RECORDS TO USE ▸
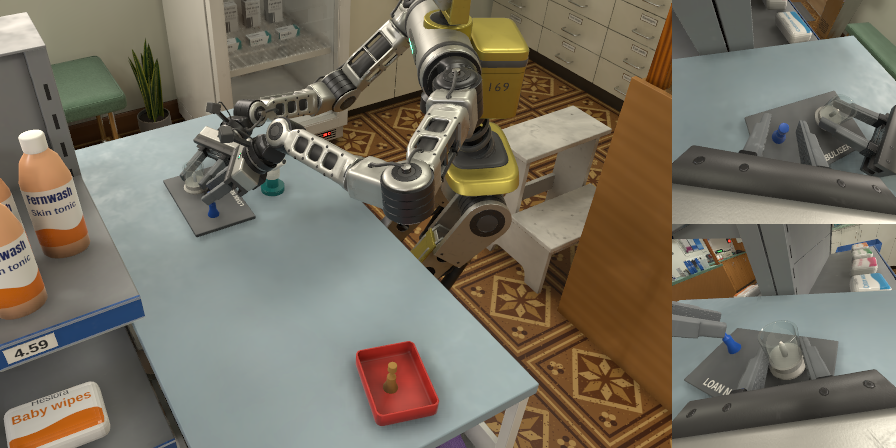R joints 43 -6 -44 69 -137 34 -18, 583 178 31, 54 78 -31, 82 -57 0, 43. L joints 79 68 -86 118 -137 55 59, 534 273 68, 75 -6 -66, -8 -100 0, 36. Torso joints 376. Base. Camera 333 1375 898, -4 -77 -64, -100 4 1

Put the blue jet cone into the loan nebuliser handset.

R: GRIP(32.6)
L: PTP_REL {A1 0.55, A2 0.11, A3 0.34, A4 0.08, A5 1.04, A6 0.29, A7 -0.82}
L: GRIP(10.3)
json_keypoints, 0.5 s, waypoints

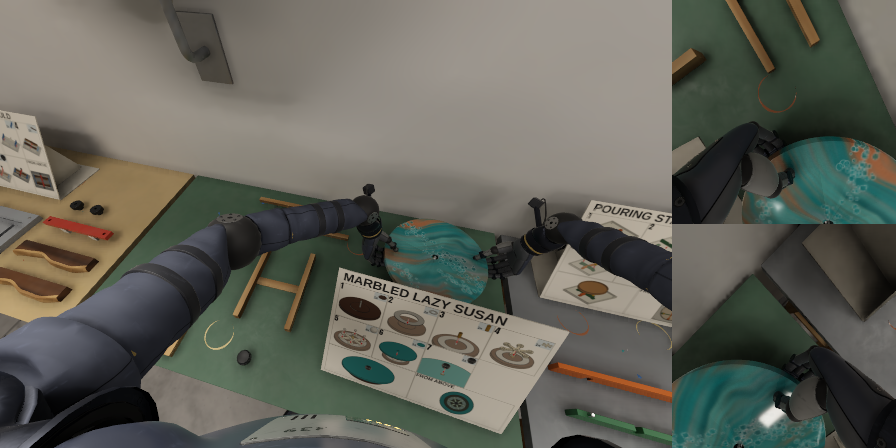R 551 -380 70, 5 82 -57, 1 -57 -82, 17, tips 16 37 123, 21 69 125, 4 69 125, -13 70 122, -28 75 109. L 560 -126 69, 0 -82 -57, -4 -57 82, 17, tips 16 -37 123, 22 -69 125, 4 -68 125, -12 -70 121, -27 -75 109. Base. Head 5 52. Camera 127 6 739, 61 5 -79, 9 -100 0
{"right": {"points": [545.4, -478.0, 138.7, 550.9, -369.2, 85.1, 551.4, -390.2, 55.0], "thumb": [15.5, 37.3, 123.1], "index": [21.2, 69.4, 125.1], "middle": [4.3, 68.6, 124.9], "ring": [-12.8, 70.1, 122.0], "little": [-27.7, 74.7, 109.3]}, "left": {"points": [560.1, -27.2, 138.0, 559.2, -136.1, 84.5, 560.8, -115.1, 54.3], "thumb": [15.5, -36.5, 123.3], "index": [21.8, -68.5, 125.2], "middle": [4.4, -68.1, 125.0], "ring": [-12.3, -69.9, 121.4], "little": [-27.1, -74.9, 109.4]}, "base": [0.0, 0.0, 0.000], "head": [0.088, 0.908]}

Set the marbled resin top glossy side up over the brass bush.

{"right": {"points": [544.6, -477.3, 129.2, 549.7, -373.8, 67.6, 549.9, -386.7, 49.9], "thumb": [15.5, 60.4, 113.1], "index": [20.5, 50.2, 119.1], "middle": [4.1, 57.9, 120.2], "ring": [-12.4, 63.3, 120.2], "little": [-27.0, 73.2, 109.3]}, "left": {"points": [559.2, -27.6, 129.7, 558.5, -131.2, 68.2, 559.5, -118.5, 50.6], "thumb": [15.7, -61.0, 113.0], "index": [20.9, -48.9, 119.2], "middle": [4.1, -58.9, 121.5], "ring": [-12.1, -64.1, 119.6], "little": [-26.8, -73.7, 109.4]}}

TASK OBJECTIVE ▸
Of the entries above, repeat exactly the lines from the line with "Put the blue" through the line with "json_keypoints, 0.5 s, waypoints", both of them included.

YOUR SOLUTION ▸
Put the blue jet cone into the loan nebuliser handset.

R: GRIP(32.6)
L: PTP_REL {A1 0.55, A2 0.11, A3 0.34, A4 0.08, A5 1.04, A6 0.29, A7 -0.82}
L: GRIP(10.3)
json_keypoints, 0.5 s, waypoints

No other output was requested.